Many efforts and improvement activities are occurring at different points along the continuum of early-planning through project permitting and decision-making. Recognizing the challenge of fully capturing and enumerating all such activities, the following are presented instead as illustrative examples of activities relevant to the larger improvement direction of integrated and aligning planning and permitting to achieve better outcomes and more efficient permitting:

  • Linking Planning and NEPA for Transportation (Long-Range Planning Scale):
    • Workshop for Linking Planning and NEPA (August 3-6, 2004) -- This workshop was hosted by FHWA as part of a federal initiative. Taking the TPEAC Planning Subcommittee work as the launching point, this workshop began with a day-long executive session; and then a three-day manager and staff level brainstorm session to craft an action plan and various proposals to improve the links. Updated information, state’s progress reports will soon be posted on FHWA’s website.

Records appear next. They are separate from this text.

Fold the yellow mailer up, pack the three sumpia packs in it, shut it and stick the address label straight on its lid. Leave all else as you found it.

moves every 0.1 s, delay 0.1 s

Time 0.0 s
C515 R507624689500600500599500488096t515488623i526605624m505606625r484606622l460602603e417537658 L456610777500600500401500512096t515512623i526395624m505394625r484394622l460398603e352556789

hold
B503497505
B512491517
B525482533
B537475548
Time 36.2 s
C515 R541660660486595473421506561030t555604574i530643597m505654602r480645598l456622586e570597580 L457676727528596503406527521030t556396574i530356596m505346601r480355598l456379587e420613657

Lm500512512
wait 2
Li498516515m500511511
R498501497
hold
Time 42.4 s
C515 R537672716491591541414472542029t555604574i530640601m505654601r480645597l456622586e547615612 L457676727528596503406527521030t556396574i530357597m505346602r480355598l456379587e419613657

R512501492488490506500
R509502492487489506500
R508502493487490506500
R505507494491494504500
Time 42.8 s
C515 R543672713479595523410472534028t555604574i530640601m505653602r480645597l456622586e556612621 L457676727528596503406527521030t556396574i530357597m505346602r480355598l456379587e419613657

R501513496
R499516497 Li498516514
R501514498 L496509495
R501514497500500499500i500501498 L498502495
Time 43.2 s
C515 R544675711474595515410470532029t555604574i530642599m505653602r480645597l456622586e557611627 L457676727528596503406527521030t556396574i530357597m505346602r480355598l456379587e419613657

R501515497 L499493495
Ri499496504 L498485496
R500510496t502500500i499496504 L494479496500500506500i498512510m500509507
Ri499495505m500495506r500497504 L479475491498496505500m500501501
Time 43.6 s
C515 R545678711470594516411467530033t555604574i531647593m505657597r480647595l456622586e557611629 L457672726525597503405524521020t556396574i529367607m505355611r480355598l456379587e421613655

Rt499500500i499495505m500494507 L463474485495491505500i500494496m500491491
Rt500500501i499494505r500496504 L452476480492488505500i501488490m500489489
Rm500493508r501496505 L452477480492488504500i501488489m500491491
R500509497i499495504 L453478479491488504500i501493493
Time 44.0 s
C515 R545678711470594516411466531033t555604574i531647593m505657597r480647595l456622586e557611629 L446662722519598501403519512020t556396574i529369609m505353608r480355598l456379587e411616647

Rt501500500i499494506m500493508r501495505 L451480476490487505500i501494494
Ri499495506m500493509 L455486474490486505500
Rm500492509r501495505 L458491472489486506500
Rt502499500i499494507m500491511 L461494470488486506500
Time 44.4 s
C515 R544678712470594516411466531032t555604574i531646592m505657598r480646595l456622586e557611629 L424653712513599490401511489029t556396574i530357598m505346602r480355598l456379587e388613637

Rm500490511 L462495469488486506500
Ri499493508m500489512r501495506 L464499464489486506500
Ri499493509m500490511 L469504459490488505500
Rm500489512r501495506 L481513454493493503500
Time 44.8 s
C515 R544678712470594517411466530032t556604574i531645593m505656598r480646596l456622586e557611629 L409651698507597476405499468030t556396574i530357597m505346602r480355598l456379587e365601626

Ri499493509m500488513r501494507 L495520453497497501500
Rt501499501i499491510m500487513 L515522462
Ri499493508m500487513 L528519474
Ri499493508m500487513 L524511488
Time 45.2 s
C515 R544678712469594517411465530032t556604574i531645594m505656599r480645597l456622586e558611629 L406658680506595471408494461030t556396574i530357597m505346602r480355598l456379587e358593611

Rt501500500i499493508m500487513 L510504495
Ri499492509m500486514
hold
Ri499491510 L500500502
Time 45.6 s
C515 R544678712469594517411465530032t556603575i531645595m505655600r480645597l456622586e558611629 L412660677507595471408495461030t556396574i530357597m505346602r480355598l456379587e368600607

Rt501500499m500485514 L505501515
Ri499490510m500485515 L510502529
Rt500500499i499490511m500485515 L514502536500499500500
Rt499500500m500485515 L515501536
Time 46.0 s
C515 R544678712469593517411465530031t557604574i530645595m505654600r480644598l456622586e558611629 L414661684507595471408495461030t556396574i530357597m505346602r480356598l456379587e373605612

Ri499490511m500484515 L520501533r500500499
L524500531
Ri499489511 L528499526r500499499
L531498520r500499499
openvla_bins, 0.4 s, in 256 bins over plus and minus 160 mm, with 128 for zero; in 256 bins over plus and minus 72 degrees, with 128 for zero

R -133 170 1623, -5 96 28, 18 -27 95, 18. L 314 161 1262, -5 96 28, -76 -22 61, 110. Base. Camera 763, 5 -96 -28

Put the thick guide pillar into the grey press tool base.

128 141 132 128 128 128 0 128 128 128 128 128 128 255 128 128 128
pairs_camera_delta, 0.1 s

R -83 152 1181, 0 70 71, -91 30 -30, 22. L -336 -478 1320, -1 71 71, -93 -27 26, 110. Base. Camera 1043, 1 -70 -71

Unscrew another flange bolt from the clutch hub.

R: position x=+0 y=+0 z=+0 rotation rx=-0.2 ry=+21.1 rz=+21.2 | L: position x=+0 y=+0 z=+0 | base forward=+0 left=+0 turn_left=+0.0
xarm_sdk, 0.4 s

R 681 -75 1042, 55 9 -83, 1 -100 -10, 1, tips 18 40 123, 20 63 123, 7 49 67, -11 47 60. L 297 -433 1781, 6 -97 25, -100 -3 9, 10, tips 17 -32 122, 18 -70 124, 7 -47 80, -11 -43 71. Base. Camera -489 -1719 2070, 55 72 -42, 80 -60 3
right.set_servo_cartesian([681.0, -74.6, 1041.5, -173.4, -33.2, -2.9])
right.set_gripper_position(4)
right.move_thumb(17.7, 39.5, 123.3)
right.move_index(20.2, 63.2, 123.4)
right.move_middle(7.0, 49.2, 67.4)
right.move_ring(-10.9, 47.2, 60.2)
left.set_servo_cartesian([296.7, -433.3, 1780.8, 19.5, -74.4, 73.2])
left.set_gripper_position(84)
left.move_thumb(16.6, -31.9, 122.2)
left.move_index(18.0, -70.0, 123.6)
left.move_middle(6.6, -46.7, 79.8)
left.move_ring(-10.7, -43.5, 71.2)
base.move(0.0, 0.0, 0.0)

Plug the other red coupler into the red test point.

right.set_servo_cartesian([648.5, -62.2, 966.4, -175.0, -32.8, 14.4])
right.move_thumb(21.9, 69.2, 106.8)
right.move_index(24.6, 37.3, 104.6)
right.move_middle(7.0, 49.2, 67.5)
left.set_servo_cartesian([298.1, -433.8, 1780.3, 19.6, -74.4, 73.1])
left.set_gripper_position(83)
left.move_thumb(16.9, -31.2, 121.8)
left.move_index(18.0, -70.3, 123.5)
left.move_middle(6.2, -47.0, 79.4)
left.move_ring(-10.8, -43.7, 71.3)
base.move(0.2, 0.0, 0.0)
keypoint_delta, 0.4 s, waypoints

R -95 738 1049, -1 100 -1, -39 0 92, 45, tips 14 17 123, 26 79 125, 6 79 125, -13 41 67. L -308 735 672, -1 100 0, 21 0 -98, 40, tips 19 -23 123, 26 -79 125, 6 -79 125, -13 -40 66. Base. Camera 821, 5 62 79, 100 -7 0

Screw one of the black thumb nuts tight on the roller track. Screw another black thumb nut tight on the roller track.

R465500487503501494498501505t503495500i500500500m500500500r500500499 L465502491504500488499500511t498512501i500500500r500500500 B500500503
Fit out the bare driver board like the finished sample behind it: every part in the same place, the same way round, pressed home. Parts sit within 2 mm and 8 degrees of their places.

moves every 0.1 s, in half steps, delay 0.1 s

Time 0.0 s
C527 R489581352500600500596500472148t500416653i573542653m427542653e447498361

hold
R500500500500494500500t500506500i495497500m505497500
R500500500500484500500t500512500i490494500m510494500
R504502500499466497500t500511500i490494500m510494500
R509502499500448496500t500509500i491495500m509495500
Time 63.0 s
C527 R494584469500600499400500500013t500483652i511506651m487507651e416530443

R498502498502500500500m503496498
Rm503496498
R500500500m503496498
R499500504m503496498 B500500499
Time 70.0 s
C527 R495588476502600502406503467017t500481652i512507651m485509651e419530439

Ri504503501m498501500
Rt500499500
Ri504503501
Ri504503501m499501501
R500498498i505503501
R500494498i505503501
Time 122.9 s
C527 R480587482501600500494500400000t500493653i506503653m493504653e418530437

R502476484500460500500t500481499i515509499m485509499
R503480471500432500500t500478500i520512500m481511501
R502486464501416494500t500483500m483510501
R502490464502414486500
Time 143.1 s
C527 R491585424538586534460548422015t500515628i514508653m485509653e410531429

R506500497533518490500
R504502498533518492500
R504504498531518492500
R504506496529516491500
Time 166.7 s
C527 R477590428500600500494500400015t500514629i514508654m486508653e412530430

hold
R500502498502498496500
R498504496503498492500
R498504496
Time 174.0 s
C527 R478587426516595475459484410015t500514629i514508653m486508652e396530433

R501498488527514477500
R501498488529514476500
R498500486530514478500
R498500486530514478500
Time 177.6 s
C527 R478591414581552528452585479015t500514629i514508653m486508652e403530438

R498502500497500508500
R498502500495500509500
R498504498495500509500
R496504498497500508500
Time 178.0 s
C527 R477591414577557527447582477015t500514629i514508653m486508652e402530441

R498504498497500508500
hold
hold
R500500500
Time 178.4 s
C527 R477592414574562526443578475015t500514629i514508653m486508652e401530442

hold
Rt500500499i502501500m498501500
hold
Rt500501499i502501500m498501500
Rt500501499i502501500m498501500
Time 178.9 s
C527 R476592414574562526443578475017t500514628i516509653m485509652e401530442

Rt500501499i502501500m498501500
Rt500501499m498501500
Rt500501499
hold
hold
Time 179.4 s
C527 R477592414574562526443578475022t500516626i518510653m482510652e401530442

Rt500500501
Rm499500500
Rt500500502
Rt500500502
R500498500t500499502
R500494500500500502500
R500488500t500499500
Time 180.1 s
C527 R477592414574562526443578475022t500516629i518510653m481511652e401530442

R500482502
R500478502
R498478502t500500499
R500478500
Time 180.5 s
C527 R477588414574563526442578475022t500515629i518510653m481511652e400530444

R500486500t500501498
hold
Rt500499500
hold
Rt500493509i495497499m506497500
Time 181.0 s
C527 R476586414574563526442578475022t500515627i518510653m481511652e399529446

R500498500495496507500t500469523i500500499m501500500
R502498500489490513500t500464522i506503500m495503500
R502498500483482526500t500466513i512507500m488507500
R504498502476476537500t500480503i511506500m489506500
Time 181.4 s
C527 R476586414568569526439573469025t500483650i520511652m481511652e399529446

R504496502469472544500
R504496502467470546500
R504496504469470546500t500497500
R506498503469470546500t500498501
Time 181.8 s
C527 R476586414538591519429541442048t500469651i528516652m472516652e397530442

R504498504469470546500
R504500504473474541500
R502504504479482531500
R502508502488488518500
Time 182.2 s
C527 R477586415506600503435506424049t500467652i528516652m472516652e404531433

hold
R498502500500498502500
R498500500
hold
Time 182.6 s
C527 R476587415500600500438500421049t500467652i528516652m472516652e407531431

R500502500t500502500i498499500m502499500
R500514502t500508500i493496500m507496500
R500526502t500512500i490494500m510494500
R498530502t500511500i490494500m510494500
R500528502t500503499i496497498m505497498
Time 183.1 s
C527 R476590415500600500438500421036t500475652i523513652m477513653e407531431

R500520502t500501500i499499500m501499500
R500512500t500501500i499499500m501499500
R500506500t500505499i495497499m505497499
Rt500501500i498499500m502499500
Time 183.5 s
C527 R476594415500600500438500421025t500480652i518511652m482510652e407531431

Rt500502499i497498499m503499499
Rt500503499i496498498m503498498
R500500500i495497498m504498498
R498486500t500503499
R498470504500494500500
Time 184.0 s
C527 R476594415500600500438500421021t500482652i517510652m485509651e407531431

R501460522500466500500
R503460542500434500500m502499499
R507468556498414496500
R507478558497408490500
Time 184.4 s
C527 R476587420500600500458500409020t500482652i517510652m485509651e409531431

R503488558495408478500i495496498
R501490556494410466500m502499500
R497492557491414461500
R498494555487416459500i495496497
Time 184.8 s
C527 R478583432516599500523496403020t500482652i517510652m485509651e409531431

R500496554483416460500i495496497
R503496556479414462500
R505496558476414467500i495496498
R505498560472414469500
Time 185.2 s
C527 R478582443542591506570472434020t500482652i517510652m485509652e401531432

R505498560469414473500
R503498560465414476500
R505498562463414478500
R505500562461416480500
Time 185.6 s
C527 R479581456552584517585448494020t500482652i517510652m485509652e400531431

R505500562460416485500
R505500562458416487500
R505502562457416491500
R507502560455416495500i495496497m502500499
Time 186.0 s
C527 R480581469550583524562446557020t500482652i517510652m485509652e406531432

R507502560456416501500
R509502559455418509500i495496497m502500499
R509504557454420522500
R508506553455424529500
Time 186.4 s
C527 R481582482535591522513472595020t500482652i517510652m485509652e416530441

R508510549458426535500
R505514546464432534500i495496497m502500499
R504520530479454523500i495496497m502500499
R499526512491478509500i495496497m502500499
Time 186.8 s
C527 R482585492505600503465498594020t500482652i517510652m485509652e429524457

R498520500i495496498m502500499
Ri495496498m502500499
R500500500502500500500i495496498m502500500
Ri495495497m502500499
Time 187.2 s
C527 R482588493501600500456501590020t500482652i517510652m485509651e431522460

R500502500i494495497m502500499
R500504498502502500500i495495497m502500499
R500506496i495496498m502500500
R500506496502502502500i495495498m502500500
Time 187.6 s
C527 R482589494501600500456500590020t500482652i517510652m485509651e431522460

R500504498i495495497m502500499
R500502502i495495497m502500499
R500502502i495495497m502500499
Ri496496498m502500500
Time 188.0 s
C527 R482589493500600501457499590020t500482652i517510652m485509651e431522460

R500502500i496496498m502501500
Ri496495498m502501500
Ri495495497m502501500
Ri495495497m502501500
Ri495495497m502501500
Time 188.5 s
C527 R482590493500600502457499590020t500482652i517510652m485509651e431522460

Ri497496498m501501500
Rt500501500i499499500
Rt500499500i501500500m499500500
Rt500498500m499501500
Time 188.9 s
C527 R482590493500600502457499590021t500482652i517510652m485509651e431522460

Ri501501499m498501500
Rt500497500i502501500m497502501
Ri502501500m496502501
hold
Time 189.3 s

    • SAFETEA-LU -- State DOTs and federal highway and transit officials must implement the Safe, Accountable, Flexible, Efficient Transportation Equity Act: A Legacy for Users (see SAFETEA-LU). The law (signed August 2005) includes a number of significant changes that will affect how transportation agencies carry out environmental reviews for their projects (see http://environment.transportation.org/global/new_on_website.aspx).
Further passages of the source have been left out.